# Prove that linear operator is invertible

1. Dec 7, 2015

### gruba

1. The problem statement, all variables and given/known data
Let $\mathcal{A}: \mathbb{R^3}\rightarrow \mathbb{R^3}$ is a linear operator defined as $\mathcal{A}(x_1,x_2,x_3)=(x_1+x_2-x_3, x_2+7x_3, -x_3)$
Prove that $\mathcal{A}$ is invertible and find matrix of $\mathcal{A},A^{-1}$ in terms of canonical basis of $\mathbb{R^3}$.

2. Relevant equations
-Linear transformations
-Jordan decomposition

3. The attempt at a solution

Linear mapping can be written as
$$\mathcal{A} \begin{bmatrix} x_1 \\ x_2 \\ x_3 \\ \end{bmatrix} = \begin{bmatrix} x_1+x_2-x_3 \\ x_2+7x_3 \\ -x_3 \\ \end{bmatrix}$$

Matrix of linear operator $\mathcal{A}$ is $$T= \begin{bmatrix} 1 & 1 & -1 \\ 0 & 1 & 7 \\ 0 & 0 & -1 \\ \end{bmatrix}$$

Using Jordan decomposition method, it is possible to find $T,T^{-1}$ in terms of canonical basis.

How to strictly prove that $\mathcal{A}$ is invertible (without matrix computation)?

2. Dec 7, 2015

### Ray Vickson

This belongs in the "Precalculus" math forum, not the Advanced Physics forum.

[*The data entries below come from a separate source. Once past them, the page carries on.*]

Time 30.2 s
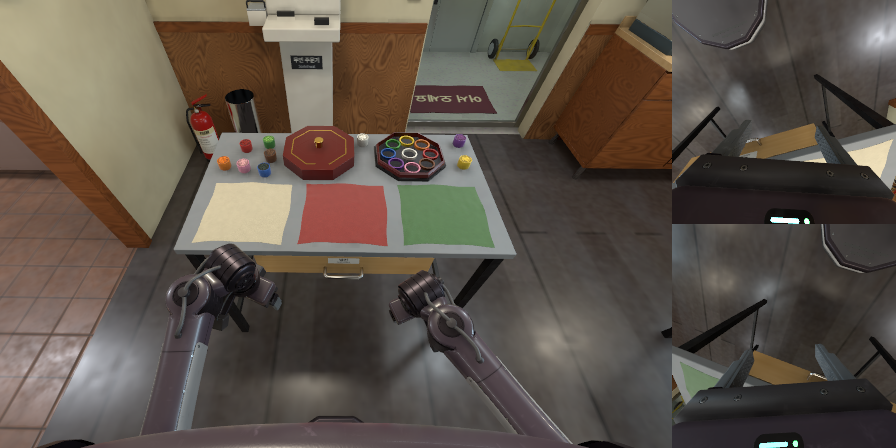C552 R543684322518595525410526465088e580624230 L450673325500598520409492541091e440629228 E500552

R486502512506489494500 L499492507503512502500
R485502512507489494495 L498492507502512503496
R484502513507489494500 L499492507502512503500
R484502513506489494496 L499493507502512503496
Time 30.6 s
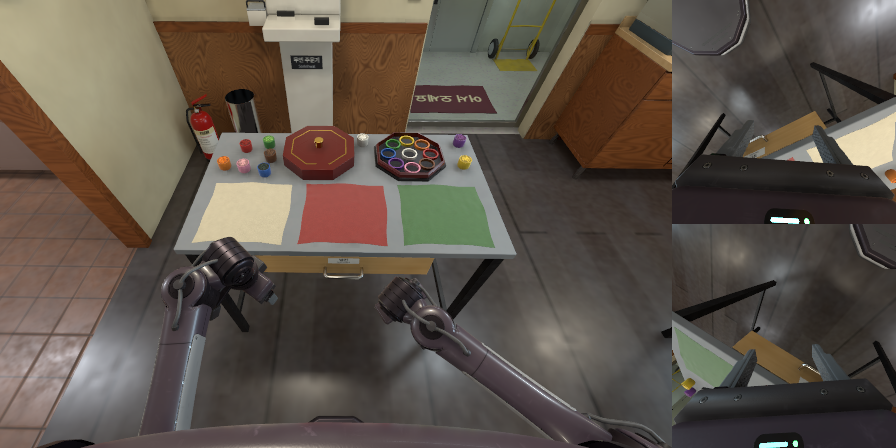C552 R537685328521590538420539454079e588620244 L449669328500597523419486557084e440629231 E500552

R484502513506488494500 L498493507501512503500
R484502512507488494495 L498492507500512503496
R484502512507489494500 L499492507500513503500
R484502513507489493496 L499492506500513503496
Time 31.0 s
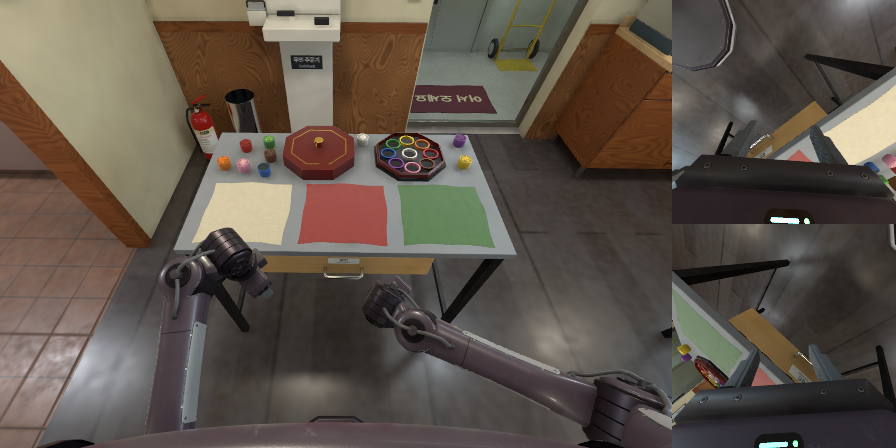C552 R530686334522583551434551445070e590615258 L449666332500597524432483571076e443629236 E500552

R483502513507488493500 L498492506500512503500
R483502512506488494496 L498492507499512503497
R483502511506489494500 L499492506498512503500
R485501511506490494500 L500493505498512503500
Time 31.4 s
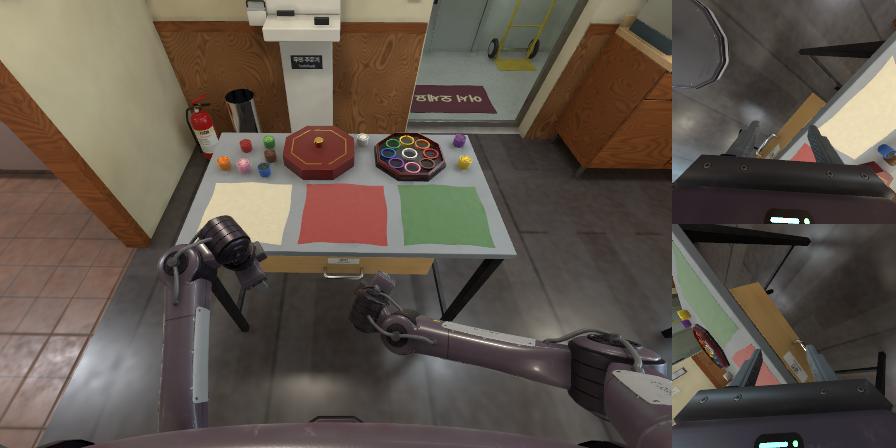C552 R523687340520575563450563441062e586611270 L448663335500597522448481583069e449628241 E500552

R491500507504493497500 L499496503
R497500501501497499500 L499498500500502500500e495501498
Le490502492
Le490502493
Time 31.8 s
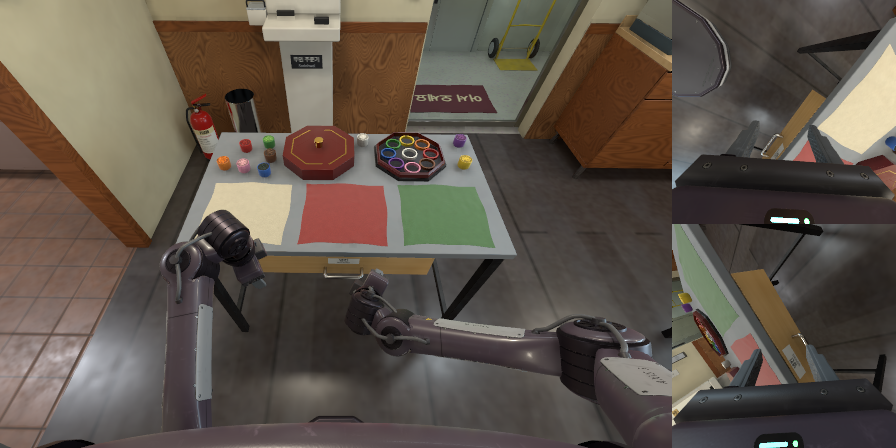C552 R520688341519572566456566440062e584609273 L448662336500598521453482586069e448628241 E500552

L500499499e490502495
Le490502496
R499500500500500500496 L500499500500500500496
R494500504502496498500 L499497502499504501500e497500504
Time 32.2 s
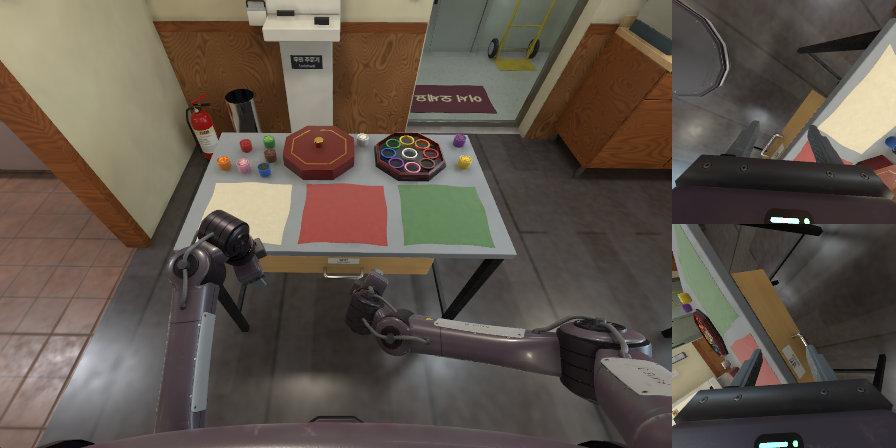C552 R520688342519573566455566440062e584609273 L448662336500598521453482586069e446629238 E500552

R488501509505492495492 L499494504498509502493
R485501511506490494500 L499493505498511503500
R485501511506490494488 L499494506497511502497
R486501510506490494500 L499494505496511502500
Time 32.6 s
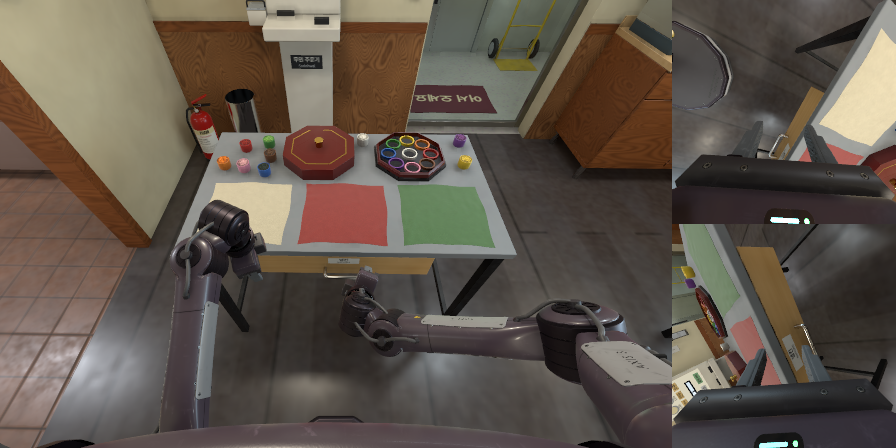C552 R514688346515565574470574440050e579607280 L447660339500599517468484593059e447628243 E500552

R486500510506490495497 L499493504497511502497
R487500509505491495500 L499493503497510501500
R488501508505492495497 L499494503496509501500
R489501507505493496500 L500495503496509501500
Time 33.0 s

Anyway, you do not need to use matrices in this problem: you just want to show that ${\cal A}:\vec{x} \rightarrow \vec{y}$ can be inverted, which means there is a map ${\cal B}: \vec{y} \rightarrow \vec{x}$ with the property that $\vec{x} = {\cal B \, A} \vec{x}$. This amounts to simply solving the linear equations
$$x_1+x_2-x_3 =y_1, \: x_2+7x_3 = y_2, \: -x_3 = y_3$$
to determine the $x_i$ in terms of the $y_j$. That is a simple high-school algebra exercise.